Per 30. September 2009 waren Konzernergebnis und EBIT im Saldo nur unwesentlich durch Sondereffekte beeinflusst. Dabei wirkten sich Rückstellungen für die Restrukturierung der Fertigungsstandorte für Inkontinenzprodukte und die nach IFRS-Rechnungslegungsstandard erfolgten kaufpreisbedingten Abschreibungen aus der Akquisition von BODE Chemie und Whitestone belastend aus. Buchgewinne aus dem Verkauf von Immobilien am Standort Recklinghausen/Deutschland hatten einen positiven Effekt. Inklusive Sondereffekte wuchs das EBIT um 28,0 % auf 75,2 Mio. EUR und das Konzernergebnis um 34,8 % auf 46,3 Mio. EUR.
Eigenkapitalquote weiter auf hohem Niveau
Die Eigenkapitalquote lag Ende des 3. Quartals 2009 bei 45,7 % gegenüber 43,9 % zum 31. Dezember 2008.

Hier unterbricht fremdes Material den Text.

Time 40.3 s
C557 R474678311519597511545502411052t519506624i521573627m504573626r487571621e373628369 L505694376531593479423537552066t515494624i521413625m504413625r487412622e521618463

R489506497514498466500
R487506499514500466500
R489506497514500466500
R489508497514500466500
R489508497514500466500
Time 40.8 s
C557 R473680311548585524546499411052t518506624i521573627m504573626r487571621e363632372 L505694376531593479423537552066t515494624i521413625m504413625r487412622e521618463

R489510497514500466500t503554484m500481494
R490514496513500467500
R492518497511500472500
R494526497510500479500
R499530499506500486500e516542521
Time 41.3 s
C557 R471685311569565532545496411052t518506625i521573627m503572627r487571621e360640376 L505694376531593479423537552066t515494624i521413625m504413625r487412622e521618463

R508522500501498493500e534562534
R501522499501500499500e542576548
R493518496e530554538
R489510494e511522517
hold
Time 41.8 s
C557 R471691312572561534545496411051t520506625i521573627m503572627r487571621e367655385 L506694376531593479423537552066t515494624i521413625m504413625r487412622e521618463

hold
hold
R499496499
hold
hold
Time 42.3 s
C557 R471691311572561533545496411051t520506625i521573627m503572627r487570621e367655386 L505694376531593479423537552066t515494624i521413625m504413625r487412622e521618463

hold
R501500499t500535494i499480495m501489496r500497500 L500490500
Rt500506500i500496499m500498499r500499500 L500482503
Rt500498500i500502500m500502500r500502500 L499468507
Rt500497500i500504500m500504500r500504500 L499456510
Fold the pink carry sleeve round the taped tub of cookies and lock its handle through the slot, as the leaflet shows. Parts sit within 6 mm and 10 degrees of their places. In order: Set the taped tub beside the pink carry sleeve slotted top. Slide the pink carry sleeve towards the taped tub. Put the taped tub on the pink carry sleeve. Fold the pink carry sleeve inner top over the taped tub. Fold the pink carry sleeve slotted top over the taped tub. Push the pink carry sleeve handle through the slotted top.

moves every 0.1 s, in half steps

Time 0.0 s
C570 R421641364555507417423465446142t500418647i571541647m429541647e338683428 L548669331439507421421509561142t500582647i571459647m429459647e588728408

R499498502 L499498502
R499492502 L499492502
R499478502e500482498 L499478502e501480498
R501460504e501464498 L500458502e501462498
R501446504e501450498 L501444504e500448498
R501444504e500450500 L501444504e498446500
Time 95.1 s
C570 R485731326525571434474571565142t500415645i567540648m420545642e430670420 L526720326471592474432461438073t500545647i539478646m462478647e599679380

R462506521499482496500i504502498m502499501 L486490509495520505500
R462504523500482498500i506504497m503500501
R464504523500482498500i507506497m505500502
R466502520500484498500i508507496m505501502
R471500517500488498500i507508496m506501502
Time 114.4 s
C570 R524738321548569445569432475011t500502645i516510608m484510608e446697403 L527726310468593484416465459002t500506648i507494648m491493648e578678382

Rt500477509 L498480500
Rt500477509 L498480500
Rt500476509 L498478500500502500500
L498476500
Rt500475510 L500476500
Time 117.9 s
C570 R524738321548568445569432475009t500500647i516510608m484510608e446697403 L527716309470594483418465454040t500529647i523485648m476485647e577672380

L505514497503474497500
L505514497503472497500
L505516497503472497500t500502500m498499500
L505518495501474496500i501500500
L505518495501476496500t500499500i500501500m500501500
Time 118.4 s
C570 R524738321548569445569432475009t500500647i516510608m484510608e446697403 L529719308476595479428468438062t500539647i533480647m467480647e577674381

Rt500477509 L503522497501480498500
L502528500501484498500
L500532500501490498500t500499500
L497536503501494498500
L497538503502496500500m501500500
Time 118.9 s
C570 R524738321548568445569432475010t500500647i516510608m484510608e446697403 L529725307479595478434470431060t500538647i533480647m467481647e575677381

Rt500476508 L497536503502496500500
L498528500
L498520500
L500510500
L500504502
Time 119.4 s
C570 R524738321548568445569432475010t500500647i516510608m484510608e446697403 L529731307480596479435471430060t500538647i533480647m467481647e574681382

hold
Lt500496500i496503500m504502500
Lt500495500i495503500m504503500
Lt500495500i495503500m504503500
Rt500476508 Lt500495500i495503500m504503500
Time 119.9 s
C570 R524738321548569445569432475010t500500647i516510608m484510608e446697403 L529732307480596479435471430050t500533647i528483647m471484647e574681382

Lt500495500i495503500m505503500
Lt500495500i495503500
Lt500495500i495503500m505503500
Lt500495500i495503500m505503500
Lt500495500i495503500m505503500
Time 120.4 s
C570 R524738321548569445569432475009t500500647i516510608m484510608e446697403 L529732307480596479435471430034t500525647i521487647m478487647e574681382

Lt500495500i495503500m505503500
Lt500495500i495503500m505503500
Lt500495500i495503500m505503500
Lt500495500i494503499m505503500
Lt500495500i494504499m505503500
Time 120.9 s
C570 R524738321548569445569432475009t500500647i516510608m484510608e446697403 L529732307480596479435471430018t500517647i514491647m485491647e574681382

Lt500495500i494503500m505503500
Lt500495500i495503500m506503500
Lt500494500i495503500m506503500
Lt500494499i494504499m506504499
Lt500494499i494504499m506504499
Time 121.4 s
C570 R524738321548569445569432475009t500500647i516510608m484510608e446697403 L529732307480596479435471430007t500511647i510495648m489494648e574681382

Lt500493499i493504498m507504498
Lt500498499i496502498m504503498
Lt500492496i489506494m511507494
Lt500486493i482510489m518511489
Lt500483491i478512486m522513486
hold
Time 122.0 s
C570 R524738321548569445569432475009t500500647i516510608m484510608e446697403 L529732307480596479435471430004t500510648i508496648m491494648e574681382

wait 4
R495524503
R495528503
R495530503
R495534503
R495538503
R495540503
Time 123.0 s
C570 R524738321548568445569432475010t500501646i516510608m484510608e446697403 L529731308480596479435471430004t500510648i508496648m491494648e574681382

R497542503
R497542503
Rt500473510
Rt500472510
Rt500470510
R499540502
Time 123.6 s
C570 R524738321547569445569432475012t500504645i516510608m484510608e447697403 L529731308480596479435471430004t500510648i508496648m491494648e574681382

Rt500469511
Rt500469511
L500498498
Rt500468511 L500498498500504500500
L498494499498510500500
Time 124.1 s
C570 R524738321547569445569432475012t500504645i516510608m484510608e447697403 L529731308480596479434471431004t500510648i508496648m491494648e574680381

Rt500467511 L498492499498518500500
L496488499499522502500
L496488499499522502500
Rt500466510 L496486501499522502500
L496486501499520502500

Beschäftigtenzahl leicht zurückgegangen
Am 30. September 2009 waren 9.526 Mitarbeiterinnen und Mitarbeiter in der HARTMANN GRUPPE beschäftigt. Gegenüber dem Jahresende 2008 entspricht dies einem Rückgang um 56 Personen. Diese Veränderung beruht im Wesentlichen auf der Optimierung der Fertigungsstruktur in Europa. 60,6 % der Beschäftigten waren zum Ende des 3. Quartals 2009 in ausländischen Tochtergesellschaften tätig.
Ausblick
Trotz der eingebrochenen Weltkonjunktur ergibt sich für HARTMANN ein günstiges Umfeld. Die Profitabilität wird sich im laufenden Geschäftsjahr weiter verbessern. Positive Einmaleffekte unterstützen diese Entwicklung zusätzlich: die gegenüber dem Vorjahr niedrigeren Rohstoffpreise sowie Zusatzumsätze infolge der Neuen Grippe. Allerdings ist mit einem Rückgang beider Effekte im Jahr 2010 zu rechnen. Überdies geht das Unternehmen davon aus, dass sich die Finanzierungsrestriktionen in den nationalen Gesundheitssystemen verstärken und einen weiteren Kostendruck auslösen werden. Dennoch ist HARTMANN verhalten optimistisch bezüglich der Geschäftsentwicklung im kommenden Jahr.